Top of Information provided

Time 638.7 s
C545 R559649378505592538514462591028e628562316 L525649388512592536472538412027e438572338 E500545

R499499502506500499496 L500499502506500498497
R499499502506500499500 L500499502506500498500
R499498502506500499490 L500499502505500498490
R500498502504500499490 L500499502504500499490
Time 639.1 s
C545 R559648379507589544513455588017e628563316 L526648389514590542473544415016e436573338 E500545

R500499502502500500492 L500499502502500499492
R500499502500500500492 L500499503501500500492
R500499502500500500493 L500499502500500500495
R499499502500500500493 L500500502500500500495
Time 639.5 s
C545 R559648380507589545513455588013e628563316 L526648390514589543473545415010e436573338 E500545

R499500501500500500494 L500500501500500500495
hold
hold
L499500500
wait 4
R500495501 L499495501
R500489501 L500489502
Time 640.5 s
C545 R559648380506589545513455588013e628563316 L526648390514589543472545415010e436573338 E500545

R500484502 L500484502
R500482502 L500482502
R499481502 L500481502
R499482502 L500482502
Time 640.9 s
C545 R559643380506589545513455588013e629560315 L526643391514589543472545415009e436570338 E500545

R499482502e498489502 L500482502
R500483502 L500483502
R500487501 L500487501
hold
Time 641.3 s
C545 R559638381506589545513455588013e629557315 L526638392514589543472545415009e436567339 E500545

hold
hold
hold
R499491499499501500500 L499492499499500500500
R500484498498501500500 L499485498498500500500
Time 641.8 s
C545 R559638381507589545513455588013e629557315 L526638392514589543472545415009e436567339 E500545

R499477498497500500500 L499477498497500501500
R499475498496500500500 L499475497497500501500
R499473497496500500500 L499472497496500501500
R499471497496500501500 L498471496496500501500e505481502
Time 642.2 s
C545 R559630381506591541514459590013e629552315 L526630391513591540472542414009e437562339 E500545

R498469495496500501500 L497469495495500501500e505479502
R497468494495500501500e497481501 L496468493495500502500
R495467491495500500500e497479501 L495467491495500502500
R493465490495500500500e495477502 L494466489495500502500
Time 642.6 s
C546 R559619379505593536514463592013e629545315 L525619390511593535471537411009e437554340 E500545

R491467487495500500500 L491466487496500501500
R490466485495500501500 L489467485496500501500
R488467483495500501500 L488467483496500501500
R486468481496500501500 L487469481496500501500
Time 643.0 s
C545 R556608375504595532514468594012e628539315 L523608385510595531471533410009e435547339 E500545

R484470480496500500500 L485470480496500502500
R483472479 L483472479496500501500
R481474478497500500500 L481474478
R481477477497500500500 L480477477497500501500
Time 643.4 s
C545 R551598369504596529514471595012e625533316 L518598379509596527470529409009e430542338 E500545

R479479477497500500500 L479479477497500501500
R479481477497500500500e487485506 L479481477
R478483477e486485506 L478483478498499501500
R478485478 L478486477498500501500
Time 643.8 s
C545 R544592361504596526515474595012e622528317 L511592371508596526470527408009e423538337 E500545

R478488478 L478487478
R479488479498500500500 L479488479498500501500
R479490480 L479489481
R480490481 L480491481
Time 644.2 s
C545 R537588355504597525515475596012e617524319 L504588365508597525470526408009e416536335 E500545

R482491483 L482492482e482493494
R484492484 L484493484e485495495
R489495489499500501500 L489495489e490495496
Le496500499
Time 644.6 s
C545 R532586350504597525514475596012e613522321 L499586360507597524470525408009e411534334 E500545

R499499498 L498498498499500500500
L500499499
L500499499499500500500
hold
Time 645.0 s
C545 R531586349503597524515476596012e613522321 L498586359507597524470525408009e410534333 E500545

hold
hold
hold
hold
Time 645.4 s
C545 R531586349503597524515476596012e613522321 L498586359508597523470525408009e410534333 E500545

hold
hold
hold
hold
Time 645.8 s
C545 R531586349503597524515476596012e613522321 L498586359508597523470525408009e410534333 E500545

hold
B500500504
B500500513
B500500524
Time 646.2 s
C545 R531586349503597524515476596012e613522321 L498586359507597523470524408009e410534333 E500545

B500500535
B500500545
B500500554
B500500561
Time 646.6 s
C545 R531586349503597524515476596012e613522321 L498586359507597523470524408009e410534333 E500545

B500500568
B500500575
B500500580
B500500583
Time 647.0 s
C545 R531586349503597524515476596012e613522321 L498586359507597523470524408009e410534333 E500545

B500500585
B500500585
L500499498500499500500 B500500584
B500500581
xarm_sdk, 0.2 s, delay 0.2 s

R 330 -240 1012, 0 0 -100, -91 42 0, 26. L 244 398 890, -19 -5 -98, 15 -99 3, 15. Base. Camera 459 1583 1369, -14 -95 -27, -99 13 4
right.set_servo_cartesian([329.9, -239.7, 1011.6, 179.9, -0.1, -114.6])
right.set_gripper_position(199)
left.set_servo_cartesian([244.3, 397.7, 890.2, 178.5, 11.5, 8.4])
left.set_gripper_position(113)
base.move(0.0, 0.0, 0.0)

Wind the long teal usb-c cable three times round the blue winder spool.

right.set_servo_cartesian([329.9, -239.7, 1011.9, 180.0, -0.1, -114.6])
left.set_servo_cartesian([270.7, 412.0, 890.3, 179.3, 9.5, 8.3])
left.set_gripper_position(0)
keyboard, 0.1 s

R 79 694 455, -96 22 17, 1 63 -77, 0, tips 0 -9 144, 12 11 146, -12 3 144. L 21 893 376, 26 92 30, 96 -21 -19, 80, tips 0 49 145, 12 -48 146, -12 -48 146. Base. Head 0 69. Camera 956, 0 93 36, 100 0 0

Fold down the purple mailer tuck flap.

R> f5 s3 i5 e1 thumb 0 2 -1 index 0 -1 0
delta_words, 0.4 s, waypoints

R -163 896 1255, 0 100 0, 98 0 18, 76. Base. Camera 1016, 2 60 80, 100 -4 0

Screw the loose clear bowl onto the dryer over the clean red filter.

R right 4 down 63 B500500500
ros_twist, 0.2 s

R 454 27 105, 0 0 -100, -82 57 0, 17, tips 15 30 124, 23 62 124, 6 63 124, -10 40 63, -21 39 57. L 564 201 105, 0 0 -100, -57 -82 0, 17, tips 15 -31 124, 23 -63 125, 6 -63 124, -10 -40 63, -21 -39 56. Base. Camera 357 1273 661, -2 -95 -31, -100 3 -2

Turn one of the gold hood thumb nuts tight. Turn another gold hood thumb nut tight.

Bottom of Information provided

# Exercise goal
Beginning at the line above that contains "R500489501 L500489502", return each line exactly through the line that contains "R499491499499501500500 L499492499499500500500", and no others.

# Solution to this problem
R500489501 L500489502
Time 640.5 s
C545 R559648380506589545513455588013e628563316 L526648390514589543472545415010e436573338 E500545

R500484502 L500484502
R500482502 L500482502
R499481502 L500481502
R499482502 L500482502
Time 640.9 s
C545 R559643380506589545513455588013e629560315 L526643391514589543472545415009e436570338 E500545

R499482502e498489502 L500482502
R500483502 L500483502
R500487501 L500487501
hold
Time 641.3 s
C545 R559638381506589545513455588013e629557315 L526638392514589543472545415009e436567339 E500545

hold
hold
hold
R499491499499501500500 L499492499499500500500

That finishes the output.